Last night I took a chance, knowing I could be devastated today if the outcome didn't turn out as I hoped. I think everyone has been there. The old me put actions into place with full on expectations of what the results would look like... the new me... with a lot of work, realizes the results are not only not within my control, but also not really my problem either. I can only control my thoughts, actions and behaviours. And if I'm going to be true to me, and live a life without regret or question, I need to be prepared to do the things iI want and need to donwithout fear.
So I did. So far the results are not what I'd hoped or imagined... but I'm actually not as disappointed as I thought I would be. In a strange way, I feel rewarded and proud. I stretched beyond what was my normal comfort zone and put myself out there. The results will take care of themselves.,
So what happened? I put out a formal invite to Chris to join me for an evening where I live. Not only did I not get the response or reaction I'd hoped for, but actually didn't get any reaction yet at all. yet, I'm happy... and worthy... and I.'m not even going to worry about it. My life is full and I'mhappy, probably the happiest I've ever been. I am truly open and free...

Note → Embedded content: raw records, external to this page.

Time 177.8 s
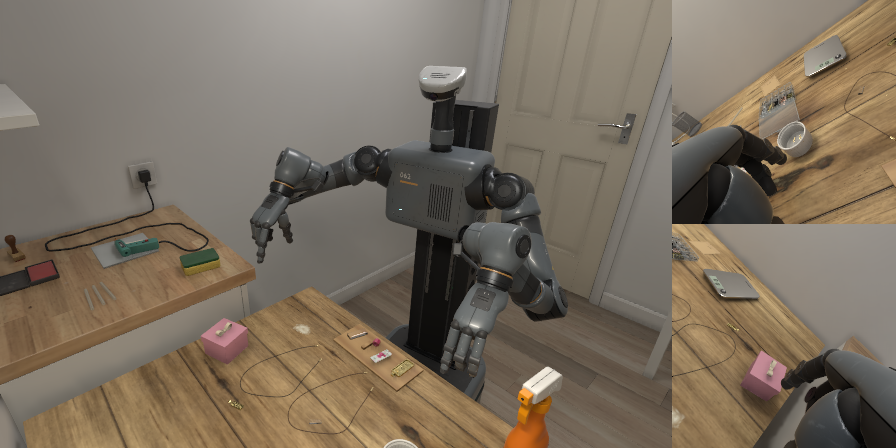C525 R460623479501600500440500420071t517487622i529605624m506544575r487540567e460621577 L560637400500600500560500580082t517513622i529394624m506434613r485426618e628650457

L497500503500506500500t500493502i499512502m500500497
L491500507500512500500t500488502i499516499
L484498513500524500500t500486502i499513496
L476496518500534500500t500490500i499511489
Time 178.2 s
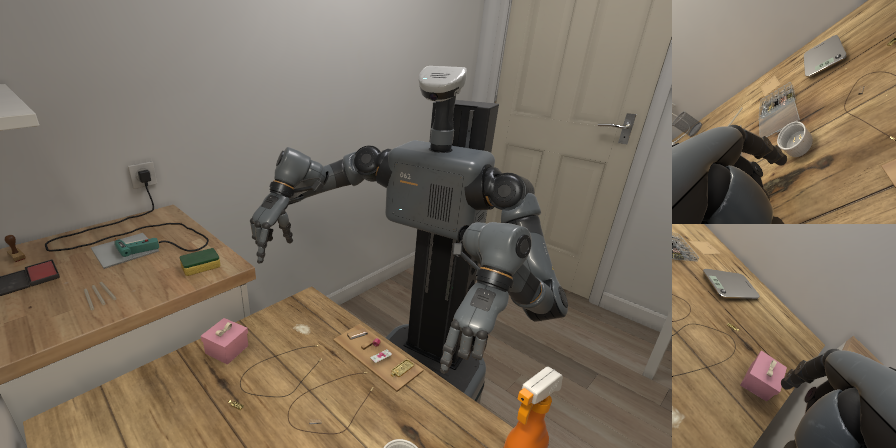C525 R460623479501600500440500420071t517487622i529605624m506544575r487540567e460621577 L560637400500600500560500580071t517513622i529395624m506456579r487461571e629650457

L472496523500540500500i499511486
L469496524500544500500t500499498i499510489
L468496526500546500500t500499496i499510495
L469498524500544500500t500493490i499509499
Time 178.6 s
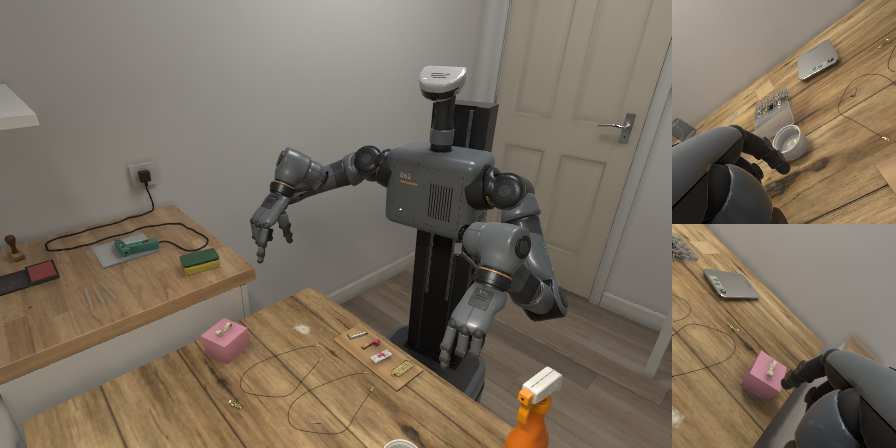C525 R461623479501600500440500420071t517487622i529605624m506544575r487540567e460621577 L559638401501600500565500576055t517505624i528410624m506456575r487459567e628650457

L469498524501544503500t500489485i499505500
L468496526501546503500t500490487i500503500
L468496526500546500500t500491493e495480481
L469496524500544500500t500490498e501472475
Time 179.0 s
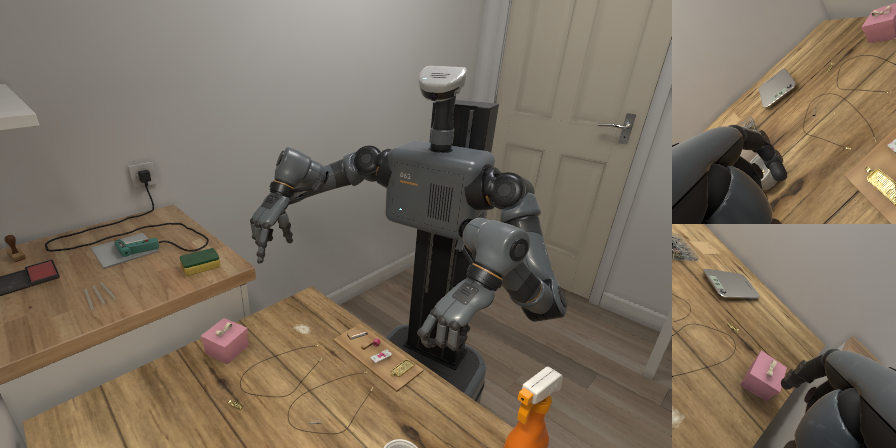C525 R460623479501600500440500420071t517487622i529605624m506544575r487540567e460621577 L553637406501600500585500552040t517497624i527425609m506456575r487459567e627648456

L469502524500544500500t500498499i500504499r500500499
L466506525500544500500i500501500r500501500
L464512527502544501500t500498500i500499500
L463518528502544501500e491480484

On a separate note, Aaron reached out for an impromptu get together. Our schedules have both been hectic, but we managed to squeezed 45 minutes for a quick coffee, and our 2nd meeting. I left smiling. For once not trying to look ahead and figure anything out. Just content in the moment, full of warmth, hope and optimism that I am exactly where I am meant to be for today. I don't have to worry about tomorrow until the sun comes up again.
Tonight, I'm walking on sunshine.... and smiling!!!